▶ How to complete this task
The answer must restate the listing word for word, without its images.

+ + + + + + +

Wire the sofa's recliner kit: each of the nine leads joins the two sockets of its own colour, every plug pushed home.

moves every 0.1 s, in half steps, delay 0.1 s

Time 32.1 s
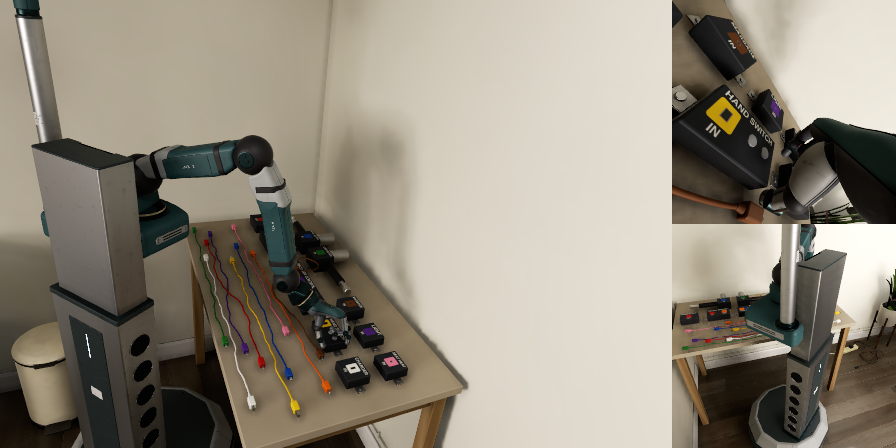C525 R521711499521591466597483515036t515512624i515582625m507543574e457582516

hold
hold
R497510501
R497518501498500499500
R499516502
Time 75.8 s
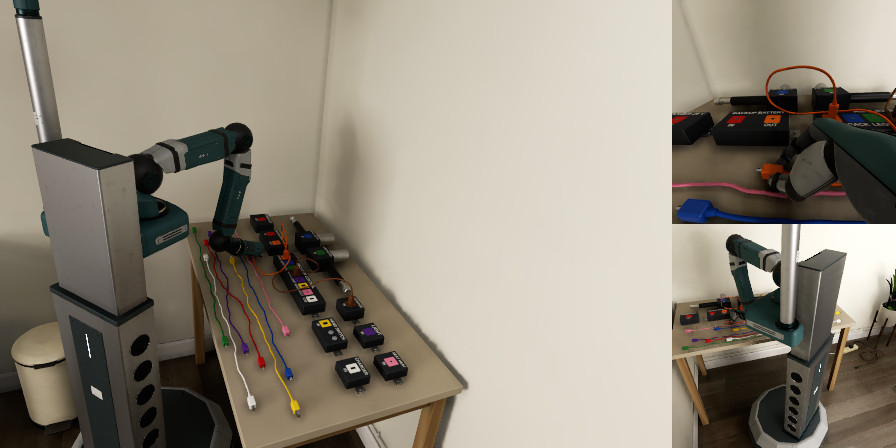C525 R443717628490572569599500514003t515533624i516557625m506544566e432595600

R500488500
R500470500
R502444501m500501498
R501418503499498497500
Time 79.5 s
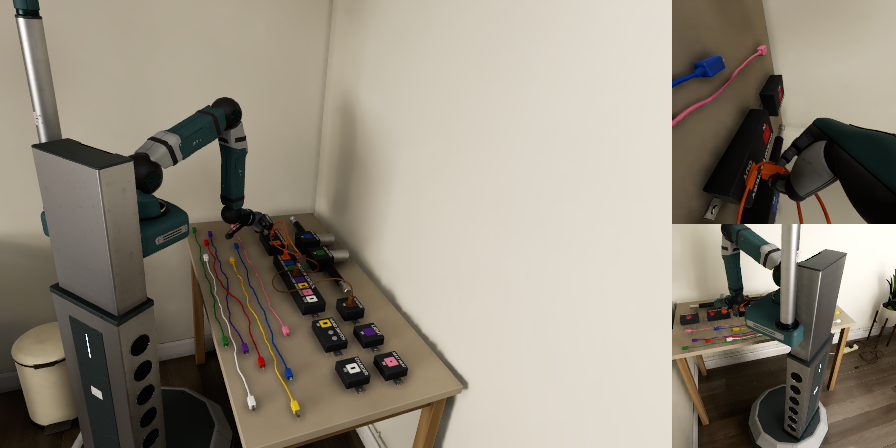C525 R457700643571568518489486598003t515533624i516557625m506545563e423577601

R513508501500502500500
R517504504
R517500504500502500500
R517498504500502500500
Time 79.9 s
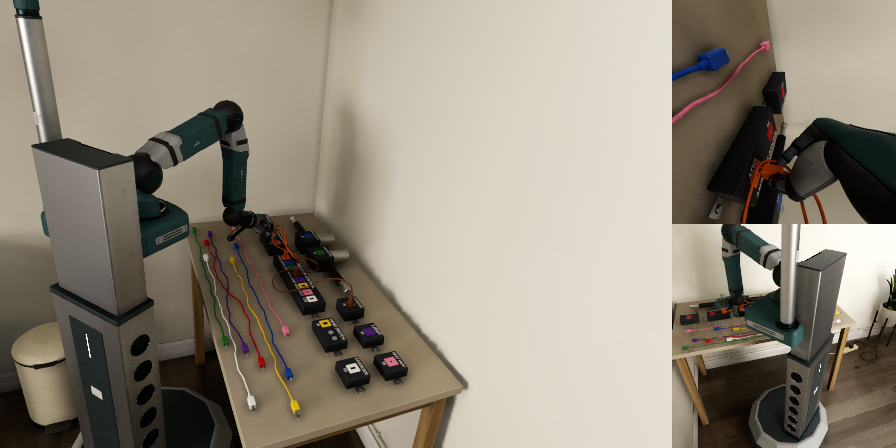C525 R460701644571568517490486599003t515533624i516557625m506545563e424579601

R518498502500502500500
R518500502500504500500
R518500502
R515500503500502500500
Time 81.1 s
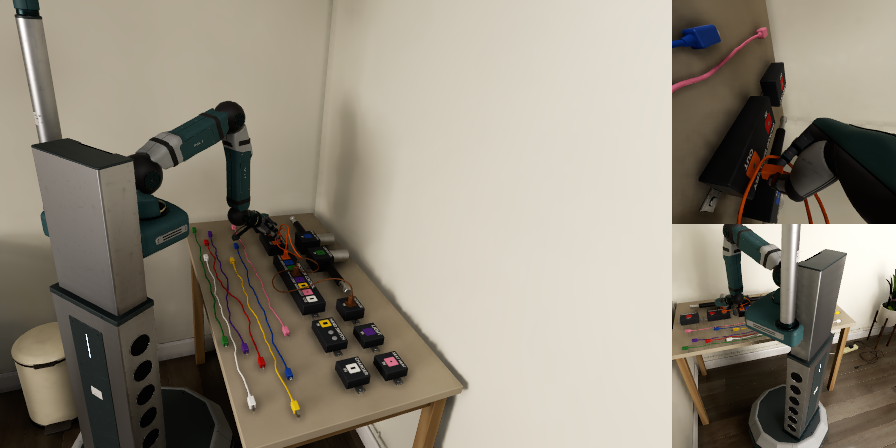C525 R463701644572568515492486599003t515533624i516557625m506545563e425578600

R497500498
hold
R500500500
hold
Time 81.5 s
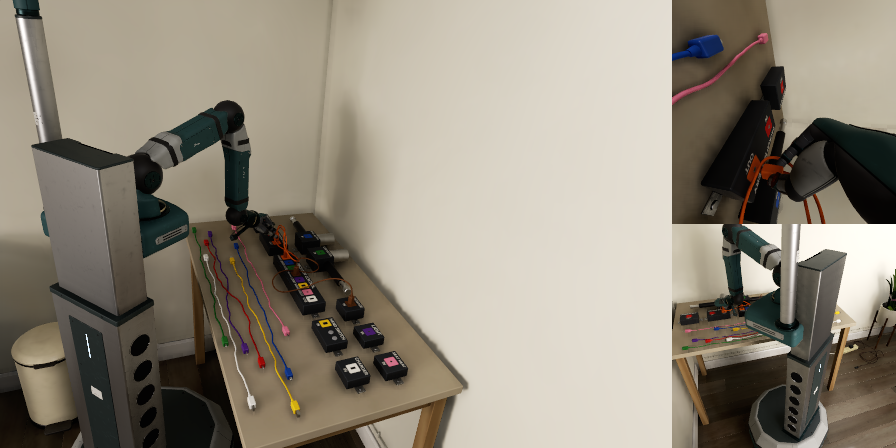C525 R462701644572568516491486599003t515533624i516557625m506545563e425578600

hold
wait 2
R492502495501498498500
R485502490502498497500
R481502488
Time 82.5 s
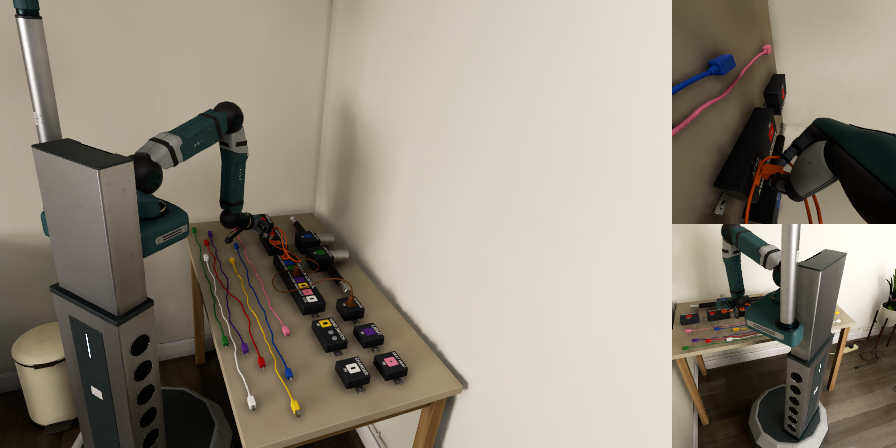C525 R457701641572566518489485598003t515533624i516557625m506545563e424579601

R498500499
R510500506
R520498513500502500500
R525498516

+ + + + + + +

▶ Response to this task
Wire the sofa's recliner kit: each of the nine leads joins the two sockets of its own colour, every plug pushed home.

moves every 0.1 s, in half steps, delay 0.1 s

Time 32.1 s
C525 R521711499521591466597483515036t515512624i515582625m507543574e457582516

hold
hold
R497510501
R497518501498500499500
R499516502
Time 75.8 s
C525 R443717628490572569599500514003t515533624i516557625m506544566e432595600

R500488500
R500470500
R502444501m500501498
R501418503499498497500
Time 79.5 s
C525 R457700643571568518489486598003t515533624i516557625m506545563e423577601

R513508501500502500500
R517504504
R517500504500502500500
R517498504500502500500
Time 79.9 s
C525 R460701644571568517490486599003t515533624i516557625m506545563e424579601

R518498502500502500500
R518500502500504500500
R518500502
R515500503500502500500
Time 81.1 s
C525 R463701644572568515492486599003t515533624i516557625m506545563e425578600

R497500498
hold
R500500500
hold
Time 81.5 s
C525 R462701644572568516491486599003t515533624i516557625m506545563e425578600

hold
wait 2
R492502495501498498500
R485502490502498497500
R481502488
Time 82.5 s
C525 R457701641572566518489485598003t515533624i516557625m506545563e424579601

R498500499
R510500506
R520498513500502500500
R525498516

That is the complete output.